The act of drawing itself may also have a direct influence on cognitive abilities, informing questions on the plasticity of the brain. Artists, who are highly trained at drawing, show different fixation patterns from non-artists when viewing an image, and recall more details (Vogt & Magnussen, 2007). Even for non-artists, drawing when learning information shows larger benefits over verbally rehearsing information in adults (Perdreau & Cavanagh, 2016; Wammes et al., 2016) and children (Gross & Hayne, 1998). However, drawing can also inflate the existence of falsely recalled information (Bruck et al., 2000; Otgaar et al., 2016). Future studies could examine how artistic training influences the accuracy of drawings, and translates to performance in other non-drawing tasks. Drawing also acts as an interaction of multiple processes: perception, attention, and motor control (Cohen & Bennett, 1997; Makuuchi et al., 2003). The highly quantified drawings proposed here can investigate how subtle manipulations in perception, integration, attention, and motor ability influence the content of drawings.

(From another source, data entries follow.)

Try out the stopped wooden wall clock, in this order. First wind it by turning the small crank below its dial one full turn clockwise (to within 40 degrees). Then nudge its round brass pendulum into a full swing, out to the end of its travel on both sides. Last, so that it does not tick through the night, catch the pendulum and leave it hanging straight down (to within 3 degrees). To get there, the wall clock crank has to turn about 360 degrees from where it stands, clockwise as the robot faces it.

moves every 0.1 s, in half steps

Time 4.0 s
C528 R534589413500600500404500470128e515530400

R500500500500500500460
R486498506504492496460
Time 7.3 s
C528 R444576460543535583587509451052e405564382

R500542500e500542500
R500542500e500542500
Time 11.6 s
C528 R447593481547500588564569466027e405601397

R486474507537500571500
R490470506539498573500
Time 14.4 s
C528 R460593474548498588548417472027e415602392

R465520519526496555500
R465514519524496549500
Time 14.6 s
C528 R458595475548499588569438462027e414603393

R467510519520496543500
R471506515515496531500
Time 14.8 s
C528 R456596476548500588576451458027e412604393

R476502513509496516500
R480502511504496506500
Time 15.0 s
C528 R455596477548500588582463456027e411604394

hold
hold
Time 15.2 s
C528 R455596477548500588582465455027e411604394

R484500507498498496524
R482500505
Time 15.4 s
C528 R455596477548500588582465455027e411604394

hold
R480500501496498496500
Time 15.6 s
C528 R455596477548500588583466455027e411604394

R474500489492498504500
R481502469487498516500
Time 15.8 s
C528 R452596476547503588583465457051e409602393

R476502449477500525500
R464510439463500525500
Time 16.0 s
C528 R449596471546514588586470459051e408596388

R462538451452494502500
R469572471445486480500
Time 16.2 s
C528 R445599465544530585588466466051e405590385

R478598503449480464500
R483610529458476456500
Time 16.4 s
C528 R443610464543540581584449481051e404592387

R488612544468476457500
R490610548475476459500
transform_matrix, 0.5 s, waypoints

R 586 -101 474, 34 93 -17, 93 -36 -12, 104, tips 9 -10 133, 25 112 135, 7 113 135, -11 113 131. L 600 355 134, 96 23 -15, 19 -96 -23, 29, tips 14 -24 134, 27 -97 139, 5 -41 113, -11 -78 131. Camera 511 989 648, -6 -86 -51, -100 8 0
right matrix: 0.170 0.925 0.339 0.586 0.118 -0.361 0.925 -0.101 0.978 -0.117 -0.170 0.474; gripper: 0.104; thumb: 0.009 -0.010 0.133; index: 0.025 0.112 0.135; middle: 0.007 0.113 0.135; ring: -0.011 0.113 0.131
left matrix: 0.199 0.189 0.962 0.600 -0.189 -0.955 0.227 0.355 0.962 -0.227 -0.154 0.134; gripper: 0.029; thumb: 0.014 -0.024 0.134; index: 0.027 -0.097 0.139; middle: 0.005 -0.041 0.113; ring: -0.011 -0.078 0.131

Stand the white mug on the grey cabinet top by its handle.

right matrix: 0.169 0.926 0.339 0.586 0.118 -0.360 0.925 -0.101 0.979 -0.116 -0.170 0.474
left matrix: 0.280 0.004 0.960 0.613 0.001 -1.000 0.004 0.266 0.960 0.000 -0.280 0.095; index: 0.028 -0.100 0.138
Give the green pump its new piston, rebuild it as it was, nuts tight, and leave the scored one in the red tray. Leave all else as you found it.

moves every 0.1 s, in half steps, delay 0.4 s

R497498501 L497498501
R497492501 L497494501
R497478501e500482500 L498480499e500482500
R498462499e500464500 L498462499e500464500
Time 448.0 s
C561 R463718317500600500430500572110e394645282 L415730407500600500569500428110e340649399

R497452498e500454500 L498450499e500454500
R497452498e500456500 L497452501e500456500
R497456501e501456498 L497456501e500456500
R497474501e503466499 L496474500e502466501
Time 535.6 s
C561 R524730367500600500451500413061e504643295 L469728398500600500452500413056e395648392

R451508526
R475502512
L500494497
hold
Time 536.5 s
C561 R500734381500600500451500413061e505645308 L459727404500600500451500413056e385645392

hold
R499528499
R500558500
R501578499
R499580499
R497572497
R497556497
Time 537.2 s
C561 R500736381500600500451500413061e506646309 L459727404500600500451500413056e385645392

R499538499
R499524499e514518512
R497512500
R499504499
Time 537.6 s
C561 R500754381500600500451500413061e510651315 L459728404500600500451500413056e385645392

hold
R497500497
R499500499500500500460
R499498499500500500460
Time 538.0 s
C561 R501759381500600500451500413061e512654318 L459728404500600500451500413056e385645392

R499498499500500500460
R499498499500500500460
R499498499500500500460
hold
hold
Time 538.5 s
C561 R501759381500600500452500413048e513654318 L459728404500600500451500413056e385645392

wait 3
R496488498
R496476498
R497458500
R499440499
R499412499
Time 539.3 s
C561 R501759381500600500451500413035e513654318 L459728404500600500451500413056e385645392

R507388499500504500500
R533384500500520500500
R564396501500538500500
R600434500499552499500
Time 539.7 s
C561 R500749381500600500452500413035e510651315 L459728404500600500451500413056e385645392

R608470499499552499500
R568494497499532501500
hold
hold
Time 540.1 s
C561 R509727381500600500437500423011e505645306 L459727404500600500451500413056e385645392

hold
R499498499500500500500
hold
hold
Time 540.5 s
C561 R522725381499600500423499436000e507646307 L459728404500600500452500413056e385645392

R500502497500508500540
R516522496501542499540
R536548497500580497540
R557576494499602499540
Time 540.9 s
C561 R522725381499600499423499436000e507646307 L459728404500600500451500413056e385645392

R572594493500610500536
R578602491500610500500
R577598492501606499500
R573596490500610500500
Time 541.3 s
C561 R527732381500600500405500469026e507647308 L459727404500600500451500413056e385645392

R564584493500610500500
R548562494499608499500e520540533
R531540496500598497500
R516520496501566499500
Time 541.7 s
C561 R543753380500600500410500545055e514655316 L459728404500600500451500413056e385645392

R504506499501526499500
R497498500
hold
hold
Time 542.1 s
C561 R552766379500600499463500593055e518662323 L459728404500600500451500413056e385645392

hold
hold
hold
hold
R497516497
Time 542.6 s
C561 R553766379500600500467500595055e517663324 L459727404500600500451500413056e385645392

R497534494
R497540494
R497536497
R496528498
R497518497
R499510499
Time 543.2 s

Drawings also can reveal insight into higher-level questions about social interactions, decision making, and morality. Children draw more accurately when their drawings are used as a form of social communication (Light & McEwen, 1987). Children also draw family members differently based on their attachment style (Goldner & Scharf, 2011). Thus, there are clear social influences on drawing even from an early age. Along a similar vein, what differences might emerge when drawing people from different social categories? In a study by Uddenberg and Scholl (2018), when white participants reconstructed a face from memory utilizing an interface that generates virtual faces along a continuum, they tended to reproduce a face as more white that it was. Thus, reconstruction tasks like drawing could unveil subtle biases related to our representations and perceptions of social categories like race and gender. Drawings could also be used to indicate perceptions of different decision-making options or moral choices. For example, we often internalize an intrinsic value for objects, such as tastier foods having high value (Bakkour et al., 2019), and such value differences may appear in drawings of these objects.

Finally, while drawings of specific shapes are sometimes included in test batteries with patients (the Ray-Osterrich figure to test memory: Shin et al., 2006; the clock-drawing test for spatial neglect: Agrell & Dehlin, 1998), drawings of complex, naturalistic images promise a deeper look into variations in cognitive experience. I have already described work showing separate systems for object and spatial imagery in individuals with aphantasia (Bainbridge et al., 2021a, b). Aphasic patients (individuals with diminished language ability) also show marked deficits in drawing objects from memory, correlated with diminished language abilities (Gainotti et al., 1983). Performance on a clock drawing test can also differentiate healthy elderly adults from those with Alzheimer’s disease (Cahn et al., 1996). Thus, in many ways, deficits may be reflected in one’s drawings, as drawing requires an interwoven combination of many cognitive abilities.

Conclusions

While drawing has often been regarded as a noisy task, delegated mostly to test batteries in the clinical domain and historic studies before the advent of computers, there is much untapped potential in drawing as a rich, informative behavioral measure. Leveraging modern methods of large-scale online experiments, crowd-sourcing, and high quantification through computer vision and pen-tracking, new drawing experiments have already revealed exciting insights about memory, perception, and attention, and promise to answer plentiful questions across psychology. This tutorial serves as a basis to equip any researcher—regardless of programming knowledge—with the tools to conduct high-quality drawing experiments, and be aware of the big picture questions one must keep in mind when running these studies. With this, we will be better able to draw out the mental representations in people.